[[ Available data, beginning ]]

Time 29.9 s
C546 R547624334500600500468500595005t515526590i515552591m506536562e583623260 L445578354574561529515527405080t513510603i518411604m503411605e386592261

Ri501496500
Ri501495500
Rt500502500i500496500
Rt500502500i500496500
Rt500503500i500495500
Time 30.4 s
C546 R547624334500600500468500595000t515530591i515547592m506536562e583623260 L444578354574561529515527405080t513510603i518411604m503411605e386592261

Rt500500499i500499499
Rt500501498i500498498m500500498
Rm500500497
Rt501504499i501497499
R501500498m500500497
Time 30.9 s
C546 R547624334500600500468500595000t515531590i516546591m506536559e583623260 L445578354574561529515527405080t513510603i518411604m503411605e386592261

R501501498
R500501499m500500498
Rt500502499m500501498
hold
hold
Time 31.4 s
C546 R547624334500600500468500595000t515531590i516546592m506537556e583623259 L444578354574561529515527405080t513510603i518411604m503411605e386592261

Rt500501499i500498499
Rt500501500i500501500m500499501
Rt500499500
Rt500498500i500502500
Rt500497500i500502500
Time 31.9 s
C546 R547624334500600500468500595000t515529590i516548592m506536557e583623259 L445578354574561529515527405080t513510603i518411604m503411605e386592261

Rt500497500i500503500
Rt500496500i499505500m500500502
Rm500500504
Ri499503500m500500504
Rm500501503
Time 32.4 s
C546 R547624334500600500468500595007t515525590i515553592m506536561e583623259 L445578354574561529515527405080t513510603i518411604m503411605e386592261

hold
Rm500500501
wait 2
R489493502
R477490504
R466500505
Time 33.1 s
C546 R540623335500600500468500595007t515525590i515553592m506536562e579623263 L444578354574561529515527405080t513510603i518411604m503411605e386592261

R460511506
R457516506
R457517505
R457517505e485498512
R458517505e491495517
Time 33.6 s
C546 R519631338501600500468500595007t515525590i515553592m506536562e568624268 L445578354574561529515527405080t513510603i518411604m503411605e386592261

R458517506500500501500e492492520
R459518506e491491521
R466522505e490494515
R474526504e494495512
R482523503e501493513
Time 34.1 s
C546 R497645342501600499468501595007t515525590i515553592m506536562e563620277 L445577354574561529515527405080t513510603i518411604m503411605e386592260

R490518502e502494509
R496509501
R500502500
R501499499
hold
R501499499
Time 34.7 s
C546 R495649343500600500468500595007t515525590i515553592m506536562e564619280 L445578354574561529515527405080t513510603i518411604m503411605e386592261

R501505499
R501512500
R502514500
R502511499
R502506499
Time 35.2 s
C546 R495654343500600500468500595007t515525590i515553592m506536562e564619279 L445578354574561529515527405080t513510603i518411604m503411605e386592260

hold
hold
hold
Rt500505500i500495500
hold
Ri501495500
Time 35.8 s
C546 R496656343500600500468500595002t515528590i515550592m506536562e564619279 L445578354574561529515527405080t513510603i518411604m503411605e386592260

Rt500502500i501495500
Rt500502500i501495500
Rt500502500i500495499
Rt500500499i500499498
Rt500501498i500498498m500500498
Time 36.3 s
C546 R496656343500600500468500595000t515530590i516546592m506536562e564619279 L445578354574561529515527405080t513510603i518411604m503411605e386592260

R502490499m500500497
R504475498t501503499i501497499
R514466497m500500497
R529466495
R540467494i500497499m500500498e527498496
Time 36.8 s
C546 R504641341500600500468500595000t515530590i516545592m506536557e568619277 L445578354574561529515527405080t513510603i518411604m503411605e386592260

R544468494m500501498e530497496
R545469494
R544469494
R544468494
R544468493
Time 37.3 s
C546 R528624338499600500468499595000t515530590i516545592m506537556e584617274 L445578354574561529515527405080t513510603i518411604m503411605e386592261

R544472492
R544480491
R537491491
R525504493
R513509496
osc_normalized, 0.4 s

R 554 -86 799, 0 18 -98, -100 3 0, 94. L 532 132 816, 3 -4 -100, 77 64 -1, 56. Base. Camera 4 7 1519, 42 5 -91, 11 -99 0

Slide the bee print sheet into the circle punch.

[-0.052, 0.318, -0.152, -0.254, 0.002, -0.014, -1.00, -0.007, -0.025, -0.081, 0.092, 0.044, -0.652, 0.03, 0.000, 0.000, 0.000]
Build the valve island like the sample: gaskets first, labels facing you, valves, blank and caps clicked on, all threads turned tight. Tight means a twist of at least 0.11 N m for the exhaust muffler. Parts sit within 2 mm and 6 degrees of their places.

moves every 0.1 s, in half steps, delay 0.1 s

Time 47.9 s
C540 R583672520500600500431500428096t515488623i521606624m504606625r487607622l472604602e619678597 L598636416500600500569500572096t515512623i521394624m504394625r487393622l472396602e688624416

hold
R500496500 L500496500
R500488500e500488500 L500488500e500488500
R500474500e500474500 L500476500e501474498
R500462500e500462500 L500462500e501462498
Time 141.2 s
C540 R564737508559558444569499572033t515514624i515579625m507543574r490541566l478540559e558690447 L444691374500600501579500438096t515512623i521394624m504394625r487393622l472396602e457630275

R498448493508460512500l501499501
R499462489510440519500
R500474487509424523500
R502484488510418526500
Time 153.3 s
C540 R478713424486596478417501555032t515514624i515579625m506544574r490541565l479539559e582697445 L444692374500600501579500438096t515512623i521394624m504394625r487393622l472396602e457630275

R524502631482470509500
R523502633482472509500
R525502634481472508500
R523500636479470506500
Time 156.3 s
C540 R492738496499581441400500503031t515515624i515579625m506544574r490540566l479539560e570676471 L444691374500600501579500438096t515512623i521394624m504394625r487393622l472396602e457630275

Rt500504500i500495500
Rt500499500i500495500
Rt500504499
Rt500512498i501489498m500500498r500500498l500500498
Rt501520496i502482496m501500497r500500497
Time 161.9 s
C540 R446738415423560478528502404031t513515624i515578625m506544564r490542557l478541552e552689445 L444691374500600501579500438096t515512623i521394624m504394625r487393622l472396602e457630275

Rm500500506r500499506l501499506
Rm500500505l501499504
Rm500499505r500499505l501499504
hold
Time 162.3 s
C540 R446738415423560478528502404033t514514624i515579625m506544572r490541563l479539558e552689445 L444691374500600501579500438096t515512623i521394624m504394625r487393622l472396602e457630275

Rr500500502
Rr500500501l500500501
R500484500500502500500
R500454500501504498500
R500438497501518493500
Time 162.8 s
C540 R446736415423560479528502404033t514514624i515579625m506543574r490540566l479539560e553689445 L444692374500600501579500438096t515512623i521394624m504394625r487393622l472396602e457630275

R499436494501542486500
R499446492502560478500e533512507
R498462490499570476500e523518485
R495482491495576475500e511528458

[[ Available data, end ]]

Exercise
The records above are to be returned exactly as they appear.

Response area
Time 29.9 s
C546 R547624334500600500468500595005t515526590i515552591m506536562e583623260 L445578354574561529515527405080t513510603i518411604m503411605e386592261

Ri501496500
Ri501495500
Rt500502500i500496500
Rt500502500i500496500
Rt500503500i500495500
Time 30.4 s
C546 R547624334500600500468500595000t515530591i515547592m506536562e583623260 L444578354574561529515527405080t513510603i518411604m503411605e386592261

Rt500500499i500499499
Rt500501498i500498498m500500498
Rm500500497
Rt501504499i501497499
R501500498m500500497
Time 30.9 s
C546 R547624334500600500468500595000t515531590i516546591m506536559e583623260 L445578354574561529515527405080t513510603i518411604m503411605e386592261

R501501498
R500501499m500500498
Rt500502499m500501498
hold
hold
Time 31.4 s
C546 R547624334500600500468500595000t515531590i516546592m506537556e583623259 L444578354574561529515527405080t513510603i518411604m503411605e386592261

Rt500501499i500498499
Rt500501500i500501500m500499501
Rt500499500
Rt500498500i500502500
Rt500497500i500502500
Time 31.9 s
C546 R547624334500600500468500595000t515529590i516548592m506536557e583623259 L445578354574561529515527405080t513510603i518411604m503411605e386592261

Rt500497500i500503500
Rt500496500i499505500m500500502
Rm500500504
Ri499503500m500500504
Rm500501503
Time 32.4 s
C546 R547624334500600500468500595007t515525590i515553592m506536561e583623259 L445578354574561529515527405080t513510603i518411604m503411605e386592261

hold
Rm500500501
wait 2
R489493502
R477490504
R466500505
Time 33.1 s
C546 R540623335500600500468500595007t515525590i515553592m506536562e579623263 L444578354574561529515527405080t513510603i518411604m503411605e386592261

R460511506
R457516506
R457517505
R457517505e485498512
R458517505e491495517
Time 33.6 s
C546 R519631338501600500468500595007t515525590i515553592m506536562e568624268 L445578354574561529515527405080t513510603i518411604m503411605e386592261

R458517506500500501500e492492520
R459518506e491491521
R466522505e490494515
R474526504e494495512
R482523503e501493513
Time 34.1 s
C546 R497645342501600499468501595007t515525590i515553592m506536562e563620277 L445577354574561529515527405080t513510603i518411604m503411605e386592260

R490518502e502494509
R496509501
R500502500
R501499499
hold
R501499499
Time 34.7 s
C546 R495649343500600500468500595007t515525590i515553592m506536562e564619280 L445578354574561529515527405080t513510603i518411604m503411605e386592261

R501505499
R501512500
R502514500
R502511499
R502506499
Time 35.2 s
C546 R495654343500600500468500595007t515525590i515553592m506536562e564619279 L445578354574561529515527405080t513510603i518411604m503411605e386592260

hold
hold
hold
Rt500505500i500495500
hold
Ri501495500
Time 35.8 s
C546 R496656343500600500468500595002t515528590i515550592m506536562e564619279 L445578354574561529515527405080t513510603i518411604m503411605e386592260

Rt500502500i501495500
Rt500502500i501495500
Rt500502500i500495499
Rt500500499i500499498
Rt500501498i500498498m500500498
Time 36.3 s
C546 R496656343500600500468500595000t515530590i516546592m506536562e564619279 L445578354574561529515527405080t513510603i518411604m503411605e386592260

R502490499m500500497
R504475498t501503499i501497499
R514466497m500500497
R529466495
R540467494i500497499m500500498e527498496
Time 36.8 s
C546 R504641341500600500468500595000t515530590i516545592m506536557e568619277 L445578354574561529515527405080t513510603i518411604m503411605e386592260

R544468494m500501498e530497496
R545469494
R544469494
R544468494
R544468493
Time 37.3 s
C546 R528624338499600500468499595000t515530590i516545592m506537556e584617274 L445578354574561529515527405080t513510603i518411604m503411605e386592261

R544472492
R544480491
R537491491
R525504493
R513509496
osc_normalized, 0.4 s

R 554 -86 799, 0 18 -98, -100 3 0, 94. L 532 132 816, 3 -4 -100, 77 64 -1, 56. Base. Camera 4 7 1519, 42 5 -91, 11 -99 0

Slide the bee print sheet into the circle punch.

[-0.052, 0.318, -0.152, -0.254, 0.002, -0.014, -1.00, -0.007, -0.025, -0.081, 0.092, 0.044, -0.652, 0.03, 0.000, 0.000, 0.000]
Build the valve island like the sample: gaskets first, labels facing you, valves, blank and caps clicked on, all threads turned tight. Tight means a twist of at least 0.11 N m for the exhaust muffler. Parts sit within 2 mm and 6 degrees of their places.

moves every 0.1 s, in half steps, delay 0.1 s

Time 47.9 s
C540 R583672520500600500431500428096t515488623i521606624m504606625r487607622l472604602e619678597 L598636416500600500569500572096t515512623i521394624m504394625r487393622l472396602e688624416

hold
R500496500 L500496500
R500488500e500488500 L500488500e500488500
R500474500e500474500 L500476500e501474498
R500462500e500462500 L500462500e501462498
Time 141.2 s
C540 R564737508559558444569499572033t515514624i515579625m507543574r490541566l478540559e558690447 L444691374500600501579500438096t515512623i521394624m504394625r487393622l472396602e457630275

R498448493508460512500l501499501
R499462489510440519500
R500474487509424523500
R502484488510418526500
Time 153.3 s
C540 R478713424486596478417501555032t515514624i515579625m506544574r490541565l479539559e582697445 L444692374500600501579500438096t515512623i521394624m504394625r487393622l472396602e457630275

R524502631482470509500
R523502633482472509500
R525502634481472508500
R523500636479470506500
Time 156.3 s
C540 R492738496499581441400500503031t515515624i515579625m506544574r490540566l479539560e570676471 L444691374500600501579500438096t515512623i521394624m504394625r487393622l472396602e457630275

Rt500504500i500495500
Rt500499500i500495500
Rt500504499
Rt500512498i501489498m500500498r500500498l500500498
Rt501520496i502482496m501500497r500500497
Time 161.9 s
C540 R446738415423560478528502404031t513515624i515578625m506544564r490542557l478541552e552689445 L444691374500600501579500438096t515512623i521394624m504394625r487393622l472396602e457630275

Rm500500506r500499506l501499506
Rm500500505l501499504
Rm500499505r500499505l501499504
hold
Time 162.3 s
C540 R446738415423560478528502404033t514514624i515579625m506544572r490541563l479539558e552689445 L444691374500600501579500438096t515512623i521394624m504394625r487393622l472396602e457630275

Rr500500502
Rr500500501l500500501
R500484500500502500500
R500454500501504498500
R500438497501518493500
Time 162.8 s
C540 R446736415423560479528502404033t514514624i515579625m506543574r490540566l479539560e553689445 L444692374500600501579500438096t515512623i521394624m504394625r487393622l472396602e457630275

R499436494501542486500
R499446492502560478500e533512507
R498462490499570476500e523518485
R495482491495576475500e511528458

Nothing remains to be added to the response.